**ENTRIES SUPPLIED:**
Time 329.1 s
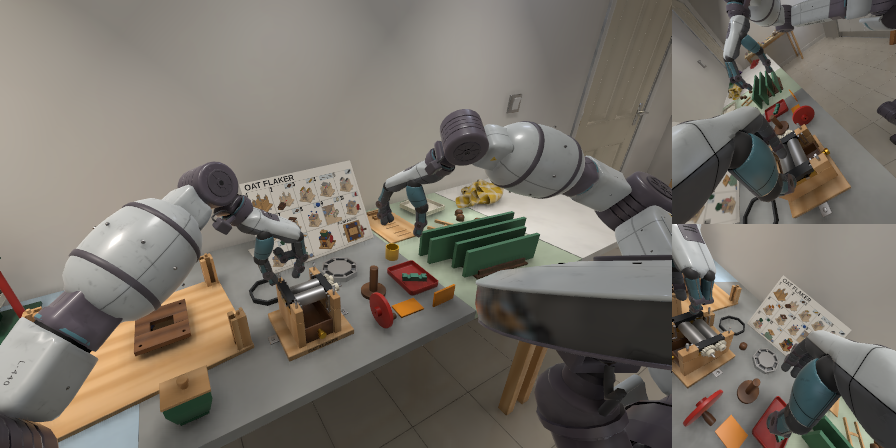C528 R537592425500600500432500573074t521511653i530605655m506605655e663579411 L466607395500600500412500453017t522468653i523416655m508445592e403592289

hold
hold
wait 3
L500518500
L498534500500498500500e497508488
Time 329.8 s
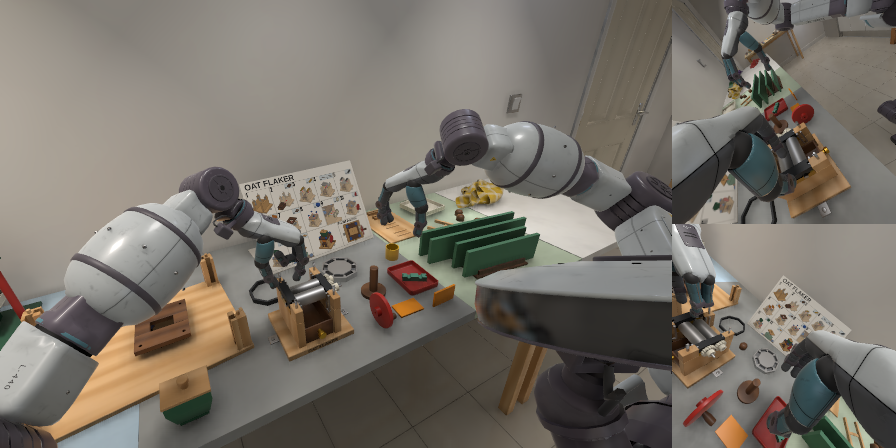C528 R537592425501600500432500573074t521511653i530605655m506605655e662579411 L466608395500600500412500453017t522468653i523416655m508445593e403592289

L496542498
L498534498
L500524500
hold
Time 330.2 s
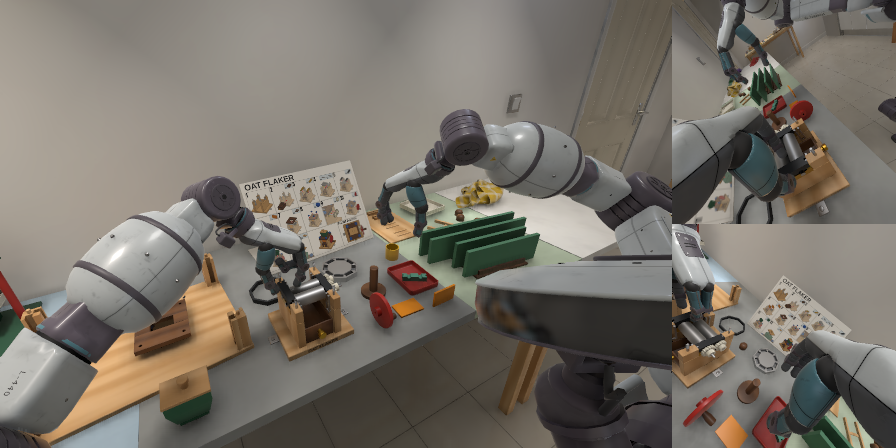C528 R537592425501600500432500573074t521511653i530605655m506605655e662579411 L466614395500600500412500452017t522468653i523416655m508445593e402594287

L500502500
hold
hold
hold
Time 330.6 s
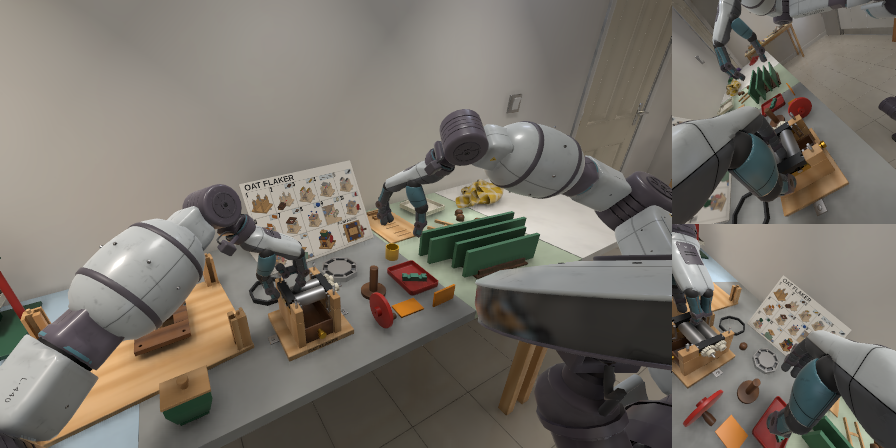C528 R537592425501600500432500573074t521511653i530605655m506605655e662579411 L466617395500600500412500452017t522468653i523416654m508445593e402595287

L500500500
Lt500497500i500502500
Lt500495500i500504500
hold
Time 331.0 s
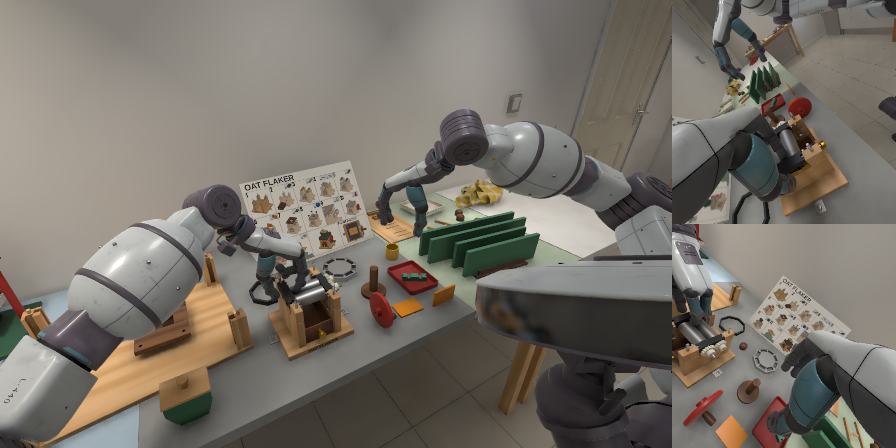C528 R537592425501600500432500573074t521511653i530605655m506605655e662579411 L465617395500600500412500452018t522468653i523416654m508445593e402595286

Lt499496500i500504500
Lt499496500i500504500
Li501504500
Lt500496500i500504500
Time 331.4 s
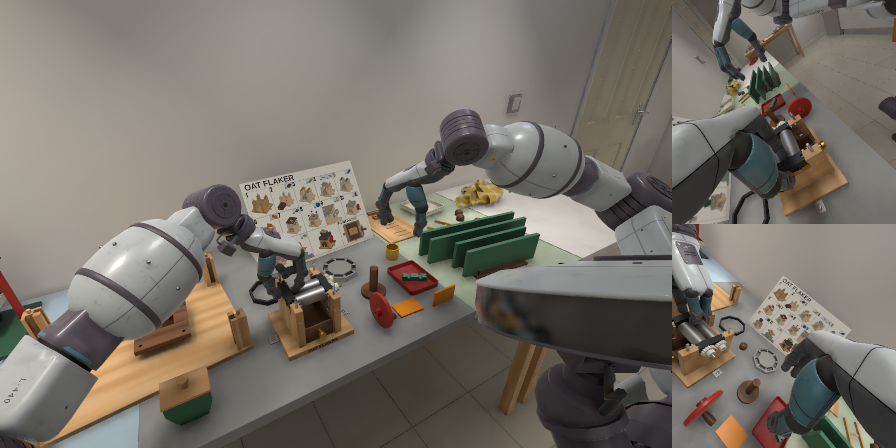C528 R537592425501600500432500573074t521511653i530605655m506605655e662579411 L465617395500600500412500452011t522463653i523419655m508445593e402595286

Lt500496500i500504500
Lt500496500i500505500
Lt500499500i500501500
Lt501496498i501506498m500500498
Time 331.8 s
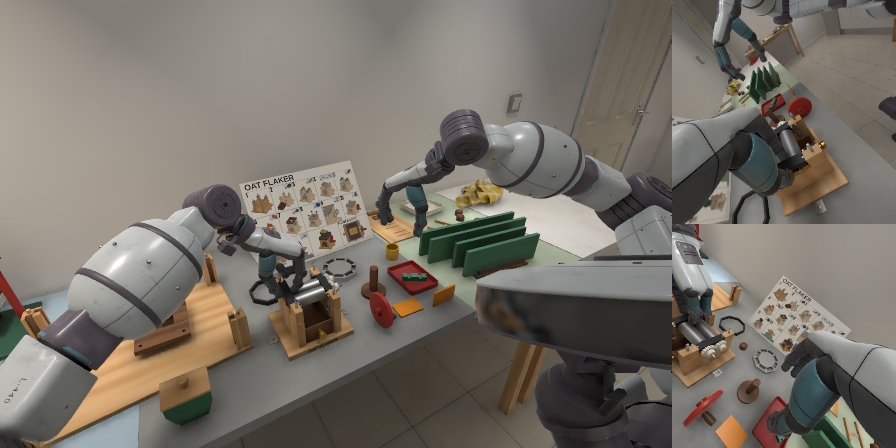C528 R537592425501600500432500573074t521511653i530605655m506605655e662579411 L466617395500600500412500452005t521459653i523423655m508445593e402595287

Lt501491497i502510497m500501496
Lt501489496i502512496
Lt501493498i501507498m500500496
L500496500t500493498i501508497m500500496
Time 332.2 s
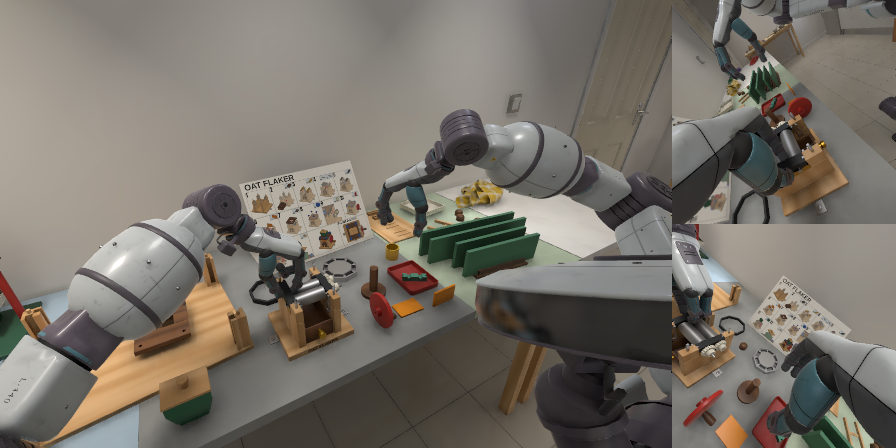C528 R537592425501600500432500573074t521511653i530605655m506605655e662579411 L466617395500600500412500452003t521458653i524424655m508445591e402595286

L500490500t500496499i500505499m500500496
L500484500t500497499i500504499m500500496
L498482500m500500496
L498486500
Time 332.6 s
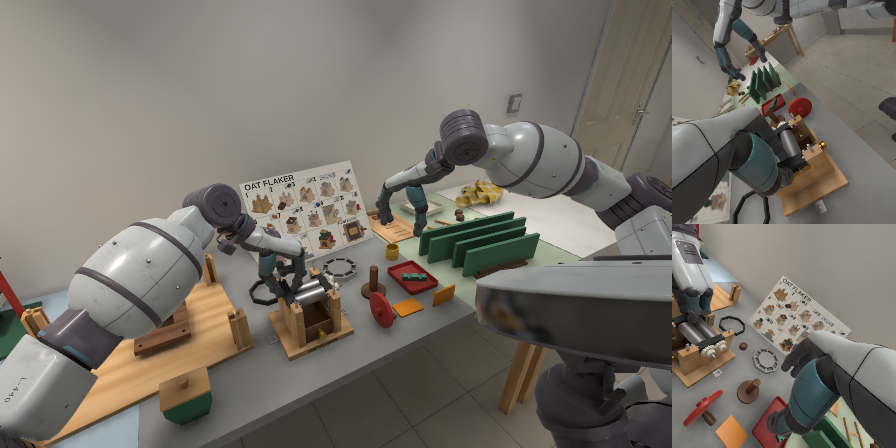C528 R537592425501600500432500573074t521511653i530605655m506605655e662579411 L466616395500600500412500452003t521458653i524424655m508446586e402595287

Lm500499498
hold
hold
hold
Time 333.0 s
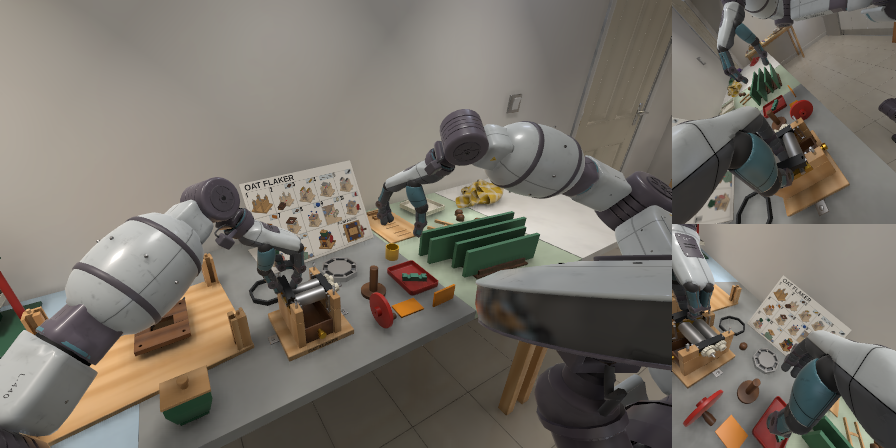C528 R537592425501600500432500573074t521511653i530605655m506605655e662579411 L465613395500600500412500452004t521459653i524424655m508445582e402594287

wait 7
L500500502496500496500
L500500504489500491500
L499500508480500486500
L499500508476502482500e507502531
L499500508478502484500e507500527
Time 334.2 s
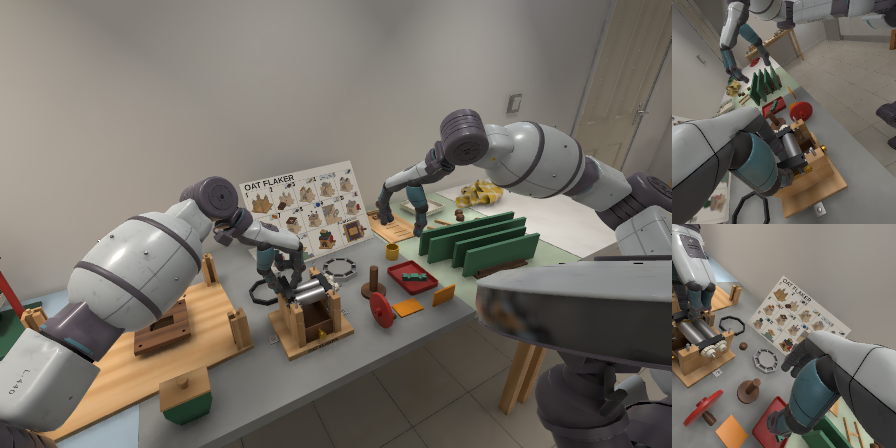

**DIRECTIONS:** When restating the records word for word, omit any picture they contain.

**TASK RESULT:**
Time 329.1 s
C528 R537592425500600500432500573074t521511653i530605655m506605655e663579411 L466607395500600500412500453017t522468653i523416655m508445592e403592289

hold
hold
wait 3
L500518500
L498534500500498500500e497508488
Time 329.8 s
C528 R537592425501600500432500573074t521511653i530605655m506605655e662579411 L466608395500600500412500453017t522468653i523416655m508445593e403592289

L496542498
L498534498
L500524500
hold
Time 330.2 s
C528 R537592425501600500432500573074t521511653i530605655m506605655e662579411 L466614395500600500412500452017t522468653i523416655m508445593e402594287

L500502500
hold
hold
hold
Time 330.6 s
C528 R537592425501600500432500573074t521511653i530605655m506605655e662579411 L466617395500600500412500452017t522468653i523416654m508445593e402595287

L500500500
Lt500497500i500502500
Lt500495500i500504500
hold
Time 331.0 s
C528 R537592425501600500432500573074t521511653i530605655m506605655e662579411 L465617395500600500412500452018t522468653i523416654m508445593e402595286

Lt499496500i500504500
Lt499496500i500504500
Li501504500
Lt500496500i500504500
Time 331.4 s
C528 R537592425501600500432500573074t521511653i530605655m506605655e662579411 L465617395500600500412500452011t522463653i523419655m508445593e402595286

Lt500496500i500504500
Lt500496500i500505500
Lt500499500i500501500
Lt501496498i501506498m500500498
Time 331.8 s
C528 R537592425501600500432500573074t521511653i530605655m506605655e662579411 L466617395500600500412500452005t521459653i523423655m508445593e402595287

Lt501491497i502510497m500501496
Lt501489496i502512496
Lt501493498i501507498m500500496
L500496500t500493498i501508497m500500496
Time 332.2 s
C528 R537592425501600500432500573074t521511653i530605655m506605655e662579411 L466617395500600500412500452003t521458653i524424655m508445591e402595286

L500490500t500496499i500505499m500500496
L500484500t500497499i500504499m500500496
L498482500m500500496
L498486500
Time 332.6 s
C528 R537592425501600500432500573074t521511653i530605655m506605655e662579411 L466616395500600500412500452003t521458653i524424655m508446586e402595287

Lm500499498
hold
hold
hold
Time 333.0 s
C528 R537592425501600500432500573074t521511653i530605655m506605655e662579411 L465613395500600500412500452004t521459653i524424655m508445582e402594287

wait 7
L500500502496500496500
L500500504489500491500
L499500508480500486500
L499500508476502482500e507502531
L499500508478502484500e507500527
Time 334.2 s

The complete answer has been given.